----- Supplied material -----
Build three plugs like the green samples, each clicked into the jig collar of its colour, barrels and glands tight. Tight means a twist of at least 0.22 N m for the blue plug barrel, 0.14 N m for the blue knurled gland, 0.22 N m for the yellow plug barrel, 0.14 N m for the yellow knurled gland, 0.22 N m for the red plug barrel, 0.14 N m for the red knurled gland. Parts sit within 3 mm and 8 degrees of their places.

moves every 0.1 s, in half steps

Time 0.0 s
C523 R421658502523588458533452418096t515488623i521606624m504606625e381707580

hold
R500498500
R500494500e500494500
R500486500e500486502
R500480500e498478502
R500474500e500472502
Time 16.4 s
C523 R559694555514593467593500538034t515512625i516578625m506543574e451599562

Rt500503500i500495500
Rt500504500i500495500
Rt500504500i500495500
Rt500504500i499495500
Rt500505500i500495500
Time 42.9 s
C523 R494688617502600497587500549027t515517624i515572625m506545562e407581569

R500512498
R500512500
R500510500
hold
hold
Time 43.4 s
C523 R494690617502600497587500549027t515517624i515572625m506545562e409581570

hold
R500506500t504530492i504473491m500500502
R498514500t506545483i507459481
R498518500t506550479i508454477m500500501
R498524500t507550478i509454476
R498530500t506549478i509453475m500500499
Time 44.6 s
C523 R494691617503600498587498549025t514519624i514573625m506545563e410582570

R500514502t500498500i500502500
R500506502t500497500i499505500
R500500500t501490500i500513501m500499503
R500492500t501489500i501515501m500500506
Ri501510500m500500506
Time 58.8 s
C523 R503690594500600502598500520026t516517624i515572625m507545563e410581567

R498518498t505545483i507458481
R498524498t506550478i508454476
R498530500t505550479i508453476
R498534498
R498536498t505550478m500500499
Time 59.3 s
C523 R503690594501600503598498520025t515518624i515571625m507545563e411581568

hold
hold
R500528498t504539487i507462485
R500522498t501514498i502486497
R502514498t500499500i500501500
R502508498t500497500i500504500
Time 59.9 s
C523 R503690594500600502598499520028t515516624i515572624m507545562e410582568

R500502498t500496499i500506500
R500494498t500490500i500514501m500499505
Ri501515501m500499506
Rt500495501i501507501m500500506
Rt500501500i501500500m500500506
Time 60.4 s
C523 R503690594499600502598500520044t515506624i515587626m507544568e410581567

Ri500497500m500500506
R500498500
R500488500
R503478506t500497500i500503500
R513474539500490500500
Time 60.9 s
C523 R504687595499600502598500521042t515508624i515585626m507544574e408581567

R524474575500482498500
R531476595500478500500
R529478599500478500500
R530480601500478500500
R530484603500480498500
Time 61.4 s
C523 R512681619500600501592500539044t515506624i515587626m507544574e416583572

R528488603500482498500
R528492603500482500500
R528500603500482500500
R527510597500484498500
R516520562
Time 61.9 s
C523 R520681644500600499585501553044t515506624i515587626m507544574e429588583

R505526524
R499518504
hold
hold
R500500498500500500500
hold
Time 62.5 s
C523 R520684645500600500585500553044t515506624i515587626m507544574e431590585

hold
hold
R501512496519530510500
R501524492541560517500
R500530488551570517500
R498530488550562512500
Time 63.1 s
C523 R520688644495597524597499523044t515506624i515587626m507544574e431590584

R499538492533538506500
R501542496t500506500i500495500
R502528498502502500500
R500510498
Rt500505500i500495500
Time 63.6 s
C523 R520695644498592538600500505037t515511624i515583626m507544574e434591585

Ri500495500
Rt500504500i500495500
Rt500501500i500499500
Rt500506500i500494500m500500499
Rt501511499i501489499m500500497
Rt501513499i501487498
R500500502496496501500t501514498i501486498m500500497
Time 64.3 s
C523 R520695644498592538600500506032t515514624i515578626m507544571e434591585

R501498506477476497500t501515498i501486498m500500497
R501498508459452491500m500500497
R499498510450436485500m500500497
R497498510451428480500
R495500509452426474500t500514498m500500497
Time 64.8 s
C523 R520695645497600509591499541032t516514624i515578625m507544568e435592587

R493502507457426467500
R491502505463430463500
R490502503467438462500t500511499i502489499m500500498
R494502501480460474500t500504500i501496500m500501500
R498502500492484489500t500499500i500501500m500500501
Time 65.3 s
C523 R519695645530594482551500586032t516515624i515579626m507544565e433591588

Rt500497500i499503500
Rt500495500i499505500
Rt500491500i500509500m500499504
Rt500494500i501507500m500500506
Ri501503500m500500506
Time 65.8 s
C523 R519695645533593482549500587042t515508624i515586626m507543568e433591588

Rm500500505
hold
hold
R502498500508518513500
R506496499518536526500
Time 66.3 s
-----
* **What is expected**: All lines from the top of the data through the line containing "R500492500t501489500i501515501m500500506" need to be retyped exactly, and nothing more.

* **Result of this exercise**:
Build three plugs like the green samples, each clicked into the jig collar of its colour, barrels and glands tight. Tight means a twist of at least 0.22 N m for the blue plug barrel, 0.14 N m for the blue knurled gland, 0.22 N m for the yellow plug barrel, 0.14 N m for the yellow knurled gland, 0.22 N m for the red plug barrel, 0.14 N m for the red knurled gland. Parts sit within 3 mm and 8 degrees of their places.

moves every 0.1 s, in half steps

Time 0.0 s
C523 R421658502523588458533452418096t515488623i521606624m504606625e381707580

hold
R500498500
R500494500e500494500
R500486500e500486502
R500480500e498478502
R500474500e500472502
Time 16.4 s
C523 R559694555514593467593500538034t515512625i516578625m506543574e451599562

Rt500503500i500495500
Rt500504500i500495500
Rt500504500i500495500
Rt500504500i499495500
Rt500505500i500495500
Time 42.9 s
C523 R494688617502600497587500549027t515517624i515572625m506545562e407581569

R500512498
R500512500
R500510500
hold
hold
Time 43.4 s
C523 R494690617502600497587500549027t515517624i515572625m506545562e409581570

hold
R500506500t504530492i504473491m500500502
R498514500t506545483i507459481
R498518500t506550479i508454477m500500501
R498524500t507550478i509454476
R498530500t506549478i509453475m500500499
Time 44.6 s
C523 R494691617503600498587498549025t514519624i514573625m506545563e410582570

R500514502t500498500i500502500
R500506502t500497500i499505500
R500500500t501490500i500513501m500499503
R500492500t501489500i501515501m500500506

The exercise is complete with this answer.